The Bayes decision measures the full cost of using the probabilistic recognizer to make decisions.

So, often it's useful to decompose this cost into two components. The first might be

the underlying inability of the recognizer to perfectly discriminate between the two classes. Even if

you get the calibration optimal, you still can't recognize the classes perfectly. And then, the

second component is the additional cost due to bad calibration.

So, we've all been looking for... in my case for more than a decade, the

NIST's actual DCF versus minimum DCF. That's very much the same kind of decomposition, but

in this case, calibration refers only to setting your decision threshold. So, if we move

to probabilistic output of the recognizer, that's a more general type of calibration, so does

that same recipe... can we do that same kind of decomposition? My answer is yes.

I've tried it over the last few years with speaker and language recognition and in

my opinion it's a useful thing to do. So, the recipe is

at the output end of your recognizer you isolate a few parameters that you call

the calibration parameters or you might add an extra stage and call that a calibration

stage. If it's multiclass, maybe there's some debate about how to choose these parameters

once you've done that, you choose whatever proper scoring rule you're going to use for

your evaluation metric.

and you use that over your supervised evaluation database that's called then the actual cost.

Then, the evaluator goes and, using a two class labels minimizes just those calibration parameters

and that reduces the cost

somewhat. And then, let's call that the minimum cost, and then you can compare the

actual to the minimum cost. If they are very close, you can say: My calibration

was good. Otherwise, let's go back and see what went wrong.

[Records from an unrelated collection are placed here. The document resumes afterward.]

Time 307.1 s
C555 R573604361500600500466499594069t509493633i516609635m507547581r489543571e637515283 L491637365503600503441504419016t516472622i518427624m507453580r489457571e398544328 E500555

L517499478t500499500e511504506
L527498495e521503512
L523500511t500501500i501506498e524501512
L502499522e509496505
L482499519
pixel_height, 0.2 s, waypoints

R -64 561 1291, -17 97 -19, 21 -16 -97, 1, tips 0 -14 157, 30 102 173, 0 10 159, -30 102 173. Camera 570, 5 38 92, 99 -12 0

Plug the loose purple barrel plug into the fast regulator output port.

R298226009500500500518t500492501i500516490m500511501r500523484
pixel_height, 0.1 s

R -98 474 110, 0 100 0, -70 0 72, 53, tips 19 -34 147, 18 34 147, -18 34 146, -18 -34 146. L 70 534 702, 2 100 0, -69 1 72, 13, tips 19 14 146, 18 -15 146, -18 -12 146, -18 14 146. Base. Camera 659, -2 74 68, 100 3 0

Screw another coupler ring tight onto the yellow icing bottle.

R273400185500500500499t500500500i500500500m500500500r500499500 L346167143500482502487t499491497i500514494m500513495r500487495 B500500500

So, in the last part of the talk we're going to play around wtih proper

scoring rules a bit

I propose this CLLR for use in speaker recognition in two thousand and four

but

what I want to show here is that's not the only option

you can adjust the proper scoring rule to target your

application. So,

I'll show how to do that

so, the mechanism

for, let's call it binary proper scoring rules, is the fact that you can combine

proper scoring rules

just a weighted summation of the proper scoring rules and once you do that it's

still the proper scoring rule. So, you might have multiple different proper scoring rules representing

slightly different applications, applications that work in different operating points

if you do this kind of application... combination of those proper scoring rules, you get

a new proper scoring rule that represents a mixture of applications. Ĺo, real application probably

is not going to focus, it'll be used just at the single operating point. If

it's a probabilistic output, you can hope to apply it to a range of different

operating points. So, this type of

combination of proper scpring rules is then a nice way to

evaluate that kind of more generally applicable recognizer.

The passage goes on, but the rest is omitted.